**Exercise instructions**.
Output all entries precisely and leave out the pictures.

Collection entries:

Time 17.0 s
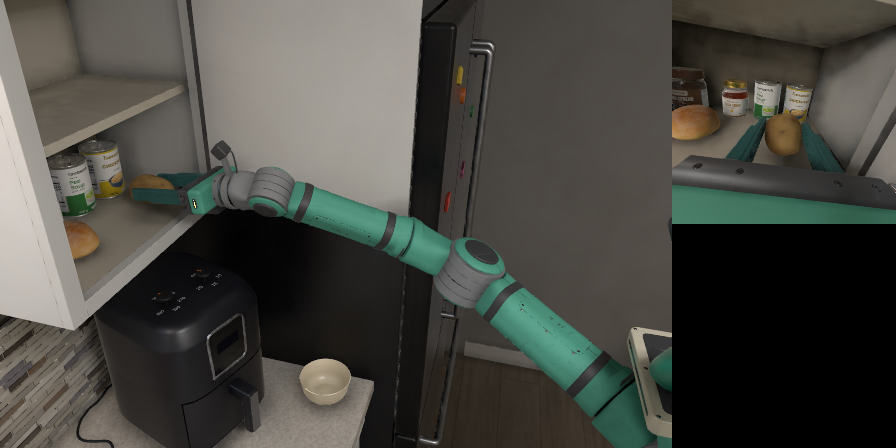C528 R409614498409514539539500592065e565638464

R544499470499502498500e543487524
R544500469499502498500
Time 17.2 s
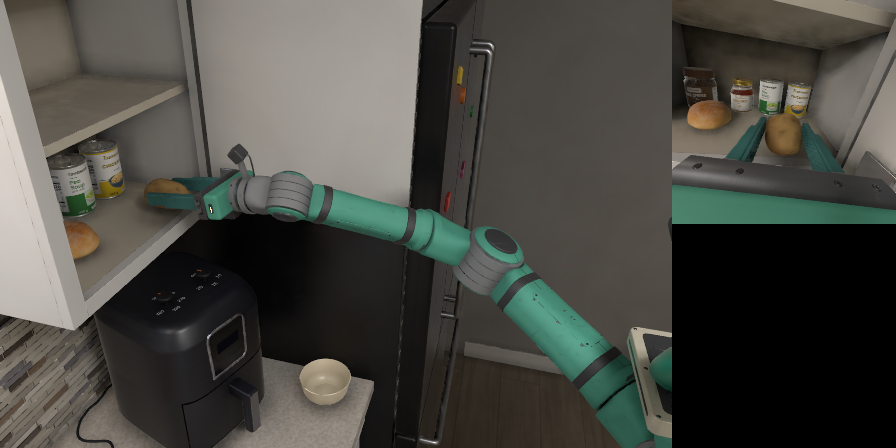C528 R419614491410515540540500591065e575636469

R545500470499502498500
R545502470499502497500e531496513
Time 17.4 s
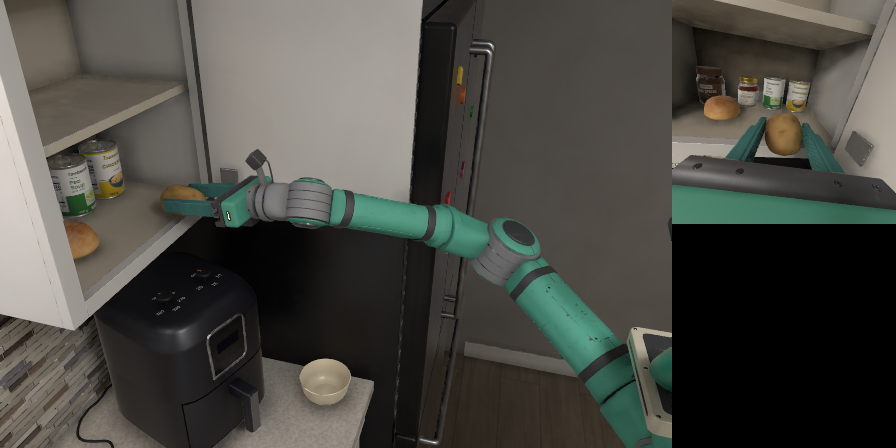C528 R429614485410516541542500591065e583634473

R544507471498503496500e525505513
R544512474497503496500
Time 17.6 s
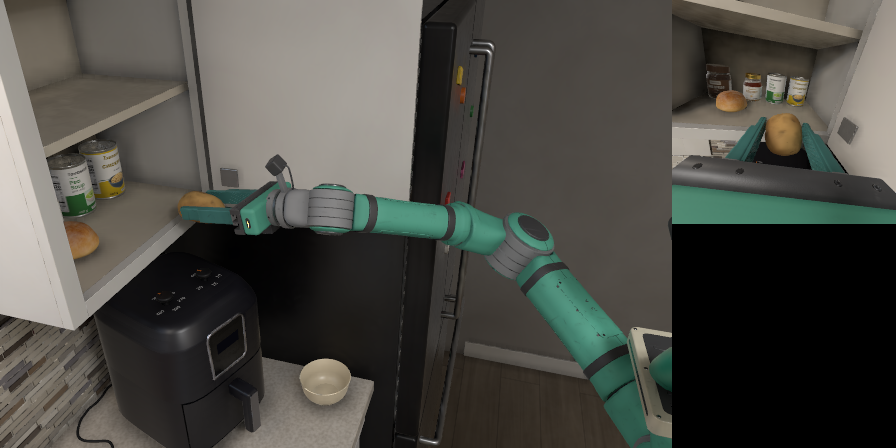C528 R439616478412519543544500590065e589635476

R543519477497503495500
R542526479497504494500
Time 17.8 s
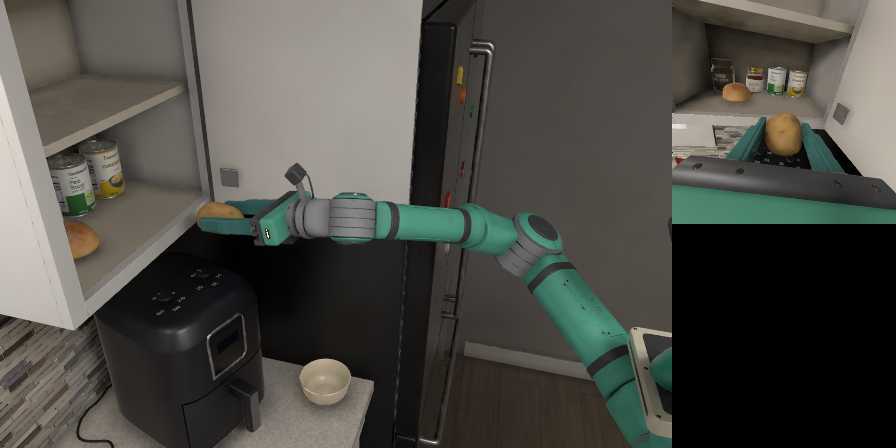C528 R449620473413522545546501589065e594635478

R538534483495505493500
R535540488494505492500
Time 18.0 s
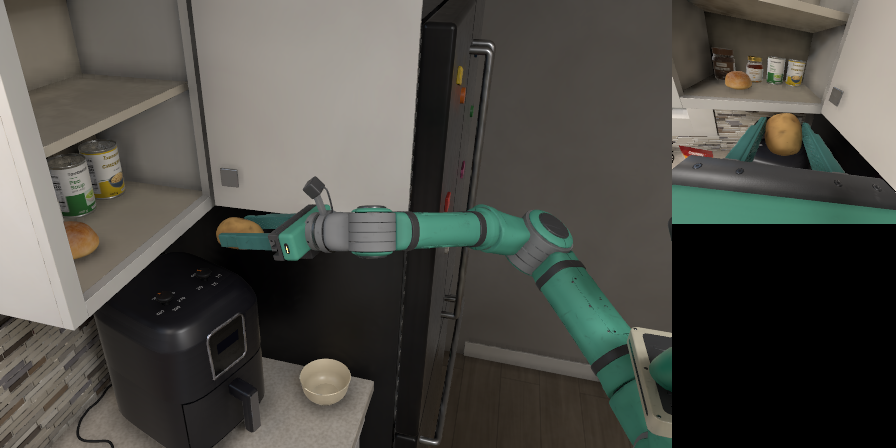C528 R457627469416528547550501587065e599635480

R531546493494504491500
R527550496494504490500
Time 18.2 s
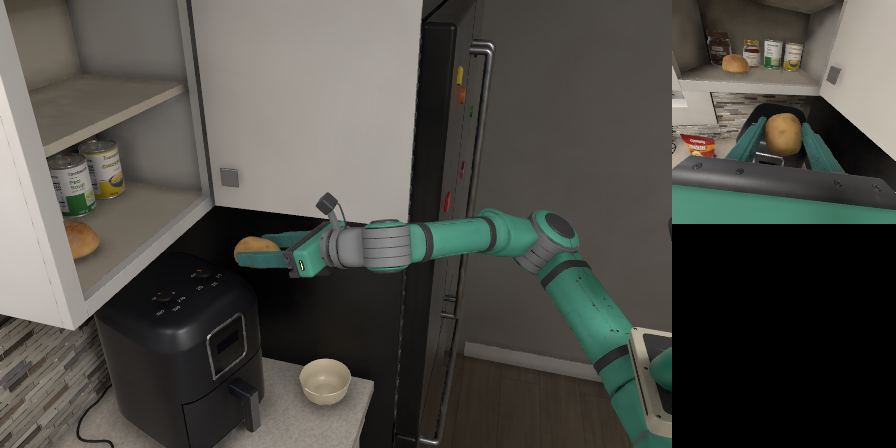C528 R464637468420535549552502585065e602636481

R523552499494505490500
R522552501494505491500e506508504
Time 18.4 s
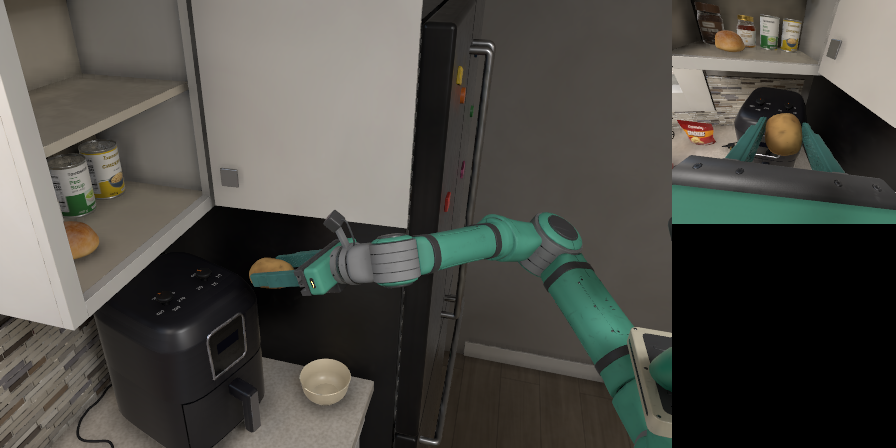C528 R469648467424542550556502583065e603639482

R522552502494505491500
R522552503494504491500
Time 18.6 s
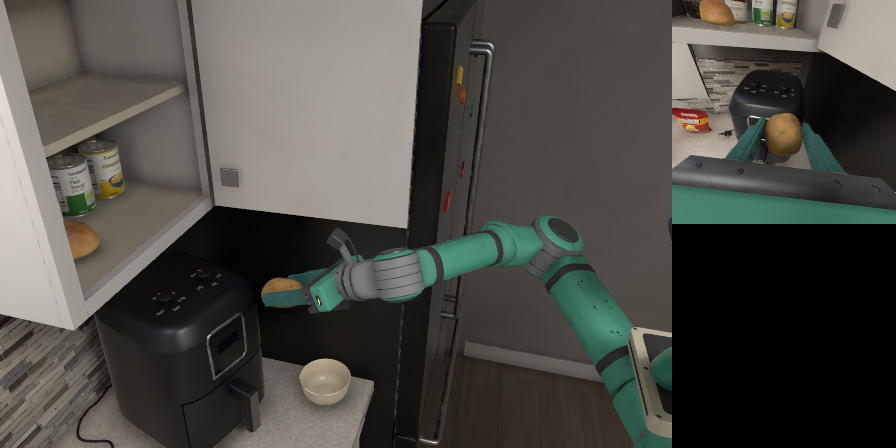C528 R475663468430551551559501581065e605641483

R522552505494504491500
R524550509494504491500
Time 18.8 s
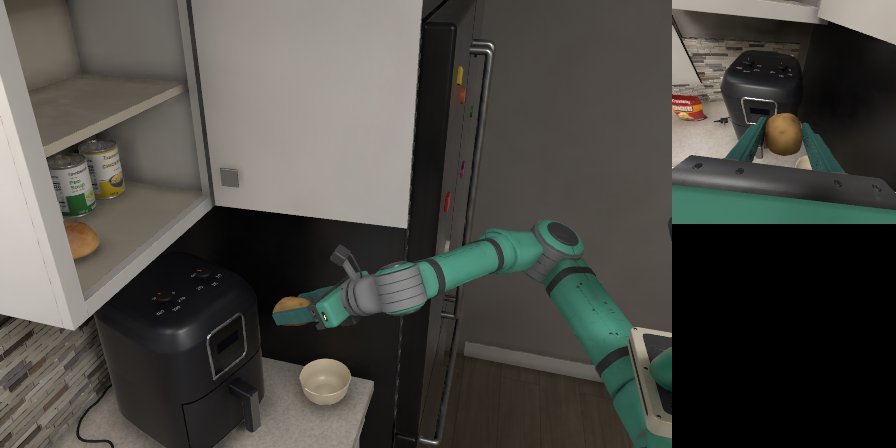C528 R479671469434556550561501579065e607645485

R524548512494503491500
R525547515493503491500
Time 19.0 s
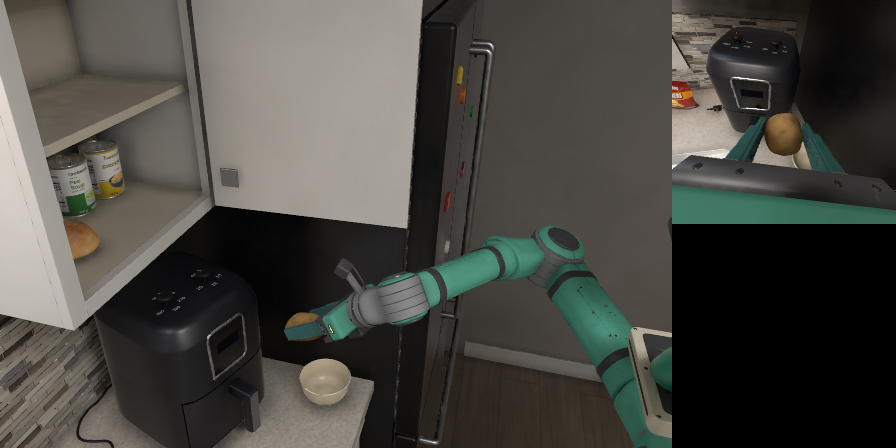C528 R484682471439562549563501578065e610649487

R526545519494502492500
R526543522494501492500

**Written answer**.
Time 17.0 s
C528 R409614498409514539539500592065e565638464

R544499470499502498500e543487524
R544500469499502498500
Time 17.2 s
C528 R419614491410515540540500591065e575636469

R545500470499502498500
R545502470499502497500e531496513
Time 17.4 s
C528 R429614485410516541542500591065e583634473

R544507471498503496500e525505513
R544512474497503496500
Time 17.6 s
C528 R439616478412519543544500590065e589635476

R543519477497503495500
R542526479497504494500
Time 17.8 s
C528 R449620473413522545546501589065e594635478

R538534483495505493500
R535540488494505492500
Time 18.0 s
C528 R457627469416528547550501587065e599635480

R531546493494504491500
R527550496494504490500
Time 18.2 s
C528 R464637468420535549552502585065e602636481

R523552499494505490500
R522552501494505491500e506508504
Time 18.4 s
C528 R469648467424542550556502583065e603639482

R522552502494505491500
R522552503494504491500
Time 18.6 s
C528 R475663468430551551559501581065e605641483

R522552505494504491500
R524550509494504491500
Time 18.8 s
C528 R479671469434556550561501579065e607645485

R524548512494503491500
R525547515493503491500
Time 19.0 s
C528 R484682471439562549563501578065e610649487

R526545519494502492500
R526543522494501492500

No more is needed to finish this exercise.